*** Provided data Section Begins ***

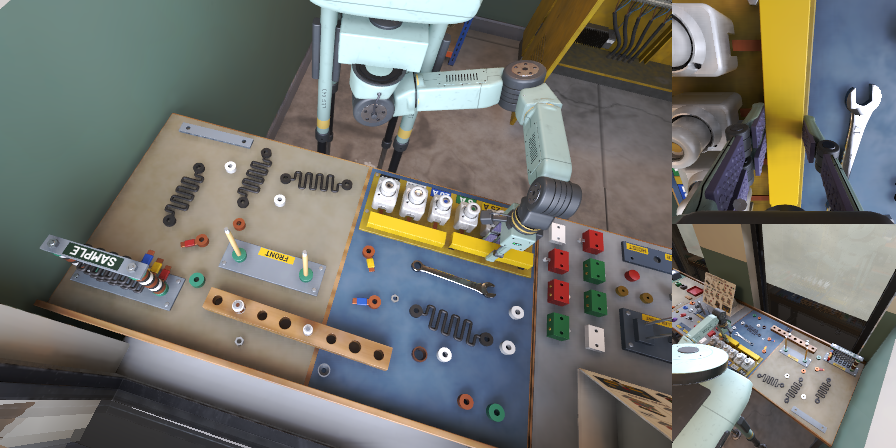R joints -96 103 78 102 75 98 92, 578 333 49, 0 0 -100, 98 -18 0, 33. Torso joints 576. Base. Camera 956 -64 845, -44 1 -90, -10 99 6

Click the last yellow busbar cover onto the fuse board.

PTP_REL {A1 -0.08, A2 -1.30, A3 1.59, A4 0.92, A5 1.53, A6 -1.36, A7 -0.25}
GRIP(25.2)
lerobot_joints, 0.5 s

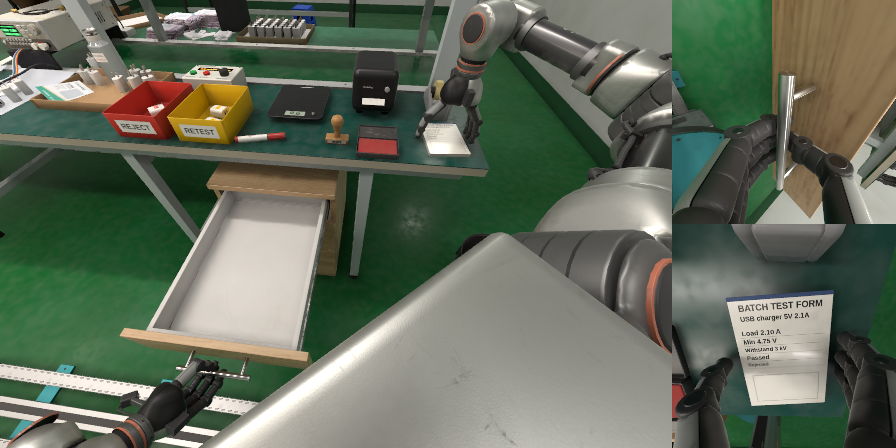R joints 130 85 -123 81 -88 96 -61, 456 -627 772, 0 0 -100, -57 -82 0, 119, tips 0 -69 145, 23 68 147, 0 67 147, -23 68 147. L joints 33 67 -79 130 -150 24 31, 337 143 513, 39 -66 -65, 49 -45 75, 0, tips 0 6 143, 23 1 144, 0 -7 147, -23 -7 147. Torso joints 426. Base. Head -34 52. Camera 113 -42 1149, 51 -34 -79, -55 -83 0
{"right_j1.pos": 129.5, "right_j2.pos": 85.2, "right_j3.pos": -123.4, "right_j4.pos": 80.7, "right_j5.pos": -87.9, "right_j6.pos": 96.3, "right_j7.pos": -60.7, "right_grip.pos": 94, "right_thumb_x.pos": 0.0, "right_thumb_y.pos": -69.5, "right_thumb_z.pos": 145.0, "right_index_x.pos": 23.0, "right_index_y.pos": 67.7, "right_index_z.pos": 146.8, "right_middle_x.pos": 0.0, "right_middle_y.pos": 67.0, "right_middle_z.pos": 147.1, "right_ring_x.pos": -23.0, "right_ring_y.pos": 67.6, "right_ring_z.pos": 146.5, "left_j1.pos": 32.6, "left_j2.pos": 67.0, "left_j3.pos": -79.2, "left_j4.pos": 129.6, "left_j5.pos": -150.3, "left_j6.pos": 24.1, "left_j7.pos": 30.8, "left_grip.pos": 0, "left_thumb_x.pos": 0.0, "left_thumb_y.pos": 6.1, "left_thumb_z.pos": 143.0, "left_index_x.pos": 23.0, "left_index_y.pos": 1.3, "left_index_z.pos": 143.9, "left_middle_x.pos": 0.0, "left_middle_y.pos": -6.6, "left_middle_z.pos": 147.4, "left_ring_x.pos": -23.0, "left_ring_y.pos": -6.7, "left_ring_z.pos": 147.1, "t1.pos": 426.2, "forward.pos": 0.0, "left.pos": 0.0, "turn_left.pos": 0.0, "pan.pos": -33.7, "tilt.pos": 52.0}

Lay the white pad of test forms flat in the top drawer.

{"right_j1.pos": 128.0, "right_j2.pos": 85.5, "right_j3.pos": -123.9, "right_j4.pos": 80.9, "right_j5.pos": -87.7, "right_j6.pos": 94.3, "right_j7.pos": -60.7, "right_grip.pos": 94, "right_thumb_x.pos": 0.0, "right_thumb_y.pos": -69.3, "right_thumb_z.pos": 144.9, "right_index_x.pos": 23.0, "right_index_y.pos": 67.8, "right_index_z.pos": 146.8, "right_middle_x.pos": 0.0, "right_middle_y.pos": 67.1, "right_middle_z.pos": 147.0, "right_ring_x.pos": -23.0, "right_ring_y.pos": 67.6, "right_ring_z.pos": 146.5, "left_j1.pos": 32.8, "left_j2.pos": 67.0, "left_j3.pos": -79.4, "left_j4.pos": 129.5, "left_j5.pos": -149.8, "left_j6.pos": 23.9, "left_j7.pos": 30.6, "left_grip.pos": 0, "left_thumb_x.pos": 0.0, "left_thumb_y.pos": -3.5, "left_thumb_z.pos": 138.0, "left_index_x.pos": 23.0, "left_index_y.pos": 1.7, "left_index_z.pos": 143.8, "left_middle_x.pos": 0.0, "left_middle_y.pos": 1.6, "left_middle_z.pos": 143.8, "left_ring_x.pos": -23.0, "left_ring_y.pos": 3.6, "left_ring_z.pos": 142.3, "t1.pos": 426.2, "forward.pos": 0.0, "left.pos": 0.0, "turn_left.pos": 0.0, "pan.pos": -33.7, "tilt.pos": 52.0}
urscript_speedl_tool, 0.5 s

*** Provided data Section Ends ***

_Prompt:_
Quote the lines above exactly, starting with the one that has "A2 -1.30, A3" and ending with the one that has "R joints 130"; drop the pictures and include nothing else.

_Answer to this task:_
PTP_REL {A1 -0.08, A2 -1.30, A3 1.59, A4 0.92, A5 1.53, A6 -1.36, A7 -0.25}
GRIP(25.2)
lerobot_joints, 0.5 s

R joints 130 85 -123 81 -88 96 -61, 456 -627 772, 0 0 -100, -57 -82 0, 119, tips 0 -69 145, 23 68 147, 0 67 147, -23 68 147. L joints 33 67 -79 130 -150 24 31, 337 143 513, 39 -66 -65, 49 -45 75, 0, tips 0 6 143, 23 1 144, 0 -7 147, -23 -7 147. Torso joints 426. Base. Head -34 52. Camera 113 -42 1149, 51 -34 -79, -55 -83 0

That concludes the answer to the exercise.